Impossible de catégoriser une écriture d’une telle perfection, qui ménage ses effets sans en dévoiler les rouages, prend les allures de la psychologie pour imposer une construction, une esthétique. Impossible de réduire à des modèles ni à des fonctions ces personnages d’une radicalité pourtant mythologique, ces portraits d’une méchanceté sadienne. Tout essai de synthèse se contredit aussitôt. Le père baba-cool méprise par exemple les sursauts d’honneur pitoyables de son fils avant de verser dans une psychose patriarcale similaire. Chaque caractère basculant d’une réplique à l’autre entre des tendances contradictoires, seul le faux personnage principal déçoit un peu par son obstination hystérique à culbuter la réalité. Pas de plaisir de l’intelligence pour le spectateur qui aime défroquer les magiciens, mais quel plaisir de se laisser berner et fouetter en permanence par une œuvre aussi insaisissable.

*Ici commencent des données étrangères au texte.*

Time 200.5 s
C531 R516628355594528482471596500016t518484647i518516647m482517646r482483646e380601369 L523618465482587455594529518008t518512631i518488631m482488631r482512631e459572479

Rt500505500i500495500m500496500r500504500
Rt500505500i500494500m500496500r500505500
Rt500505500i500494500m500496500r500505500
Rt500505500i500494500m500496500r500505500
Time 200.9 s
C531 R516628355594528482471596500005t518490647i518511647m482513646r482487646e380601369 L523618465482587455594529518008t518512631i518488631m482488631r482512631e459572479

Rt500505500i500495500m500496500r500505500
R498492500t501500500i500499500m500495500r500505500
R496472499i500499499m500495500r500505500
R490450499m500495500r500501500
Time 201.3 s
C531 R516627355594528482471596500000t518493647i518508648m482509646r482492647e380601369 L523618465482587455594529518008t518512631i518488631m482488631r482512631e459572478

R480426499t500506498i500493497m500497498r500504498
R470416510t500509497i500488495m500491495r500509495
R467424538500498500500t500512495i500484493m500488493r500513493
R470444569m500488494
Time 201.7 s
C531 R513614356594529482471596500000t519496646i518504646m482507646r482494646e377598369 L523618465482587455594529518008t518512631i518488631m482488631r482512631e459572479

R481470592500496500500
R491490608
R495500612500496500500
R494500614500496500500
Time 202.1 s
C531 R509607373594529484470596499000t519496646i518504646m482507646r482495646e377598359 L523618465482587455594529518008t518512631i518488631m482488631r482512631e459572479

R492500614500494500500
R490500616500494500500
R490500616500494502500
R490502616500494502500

Jeu d’enjeux et non de caractères
Le jeu et la mise en scène de Gian Manuel Rau sont à la hauteur, impossibles à caractériser en un alignement d’adjectifs, puisque justement les comédiens ne composent pas un rôle. Ils exécutent, dans les deux sens du terme, leurs personnages, font sonner les mots avec juste ce qu’il faut parfois de gaucherie volontaire pour mettre à distance les pulsations destructrices de ces répliques qui, même dans la litote, restent d’une barbarie inouïe. Ils sont tous antipathiques au possible, bien sûr, à l’image de Jacques Michel qui assène les vérités les plus cyniques en crispant ses traits hideusement ; mais ni lui ni ses comparses ne jouent l’antipathie comme un caractère inné. Elle imprègne naturellement un jeu fondé sur l’attitude juste dans des situations données, que le metteur en scène a trouvées pour extérioriser dans un contexte palpable des réalités avant tout discursives et dramaturgiques. Un maniement de vaisselle ou un cri muet placé juste avant la réplique qu’il aurait tort d’illustrer en simultanéité, suffisent souvent à déployer toute la tension d’un instant. La touffeur des ombres et la froideur cinglante des lumières font le reste.

« Die Probe »
Photo © Mario Del Curto

Analyse sans issue
Inutile de chercher une analyse sociologique dans ce récit qui s’ancre pourtant dans un état particulièrement actuel de notre société en quêtes de modèles parentaux plus que de descendance. Le fossé est gigantesque entre les générations et leurs idéaux qui n’ont de commun que l’invalidité, entre les sexes affrontés dans leur retour aux instincts ancestraux. Seul personnage qui échappe à cette récurrence petite-bourgeoise, Frantzeck le clochard promu adjoint au maire (Roland Vouilloz) voit tous ces parvenus cracher sur les valeurs et les acquis dont il rêve. Une analyse aussi désespérée n’est pas tant une analyse, qu’un puissant prétexte pour susciter des situations théâtrales inépuisables. Mieux vaut prendre ce parti-là et courir voir Die Probe. Toute perception trop personnelle d’un tel spectacle peut nuire gravement à la santé mentale du spectateur.

Julien Lambert

Au Poche Genève, du 16 février au 15 mars.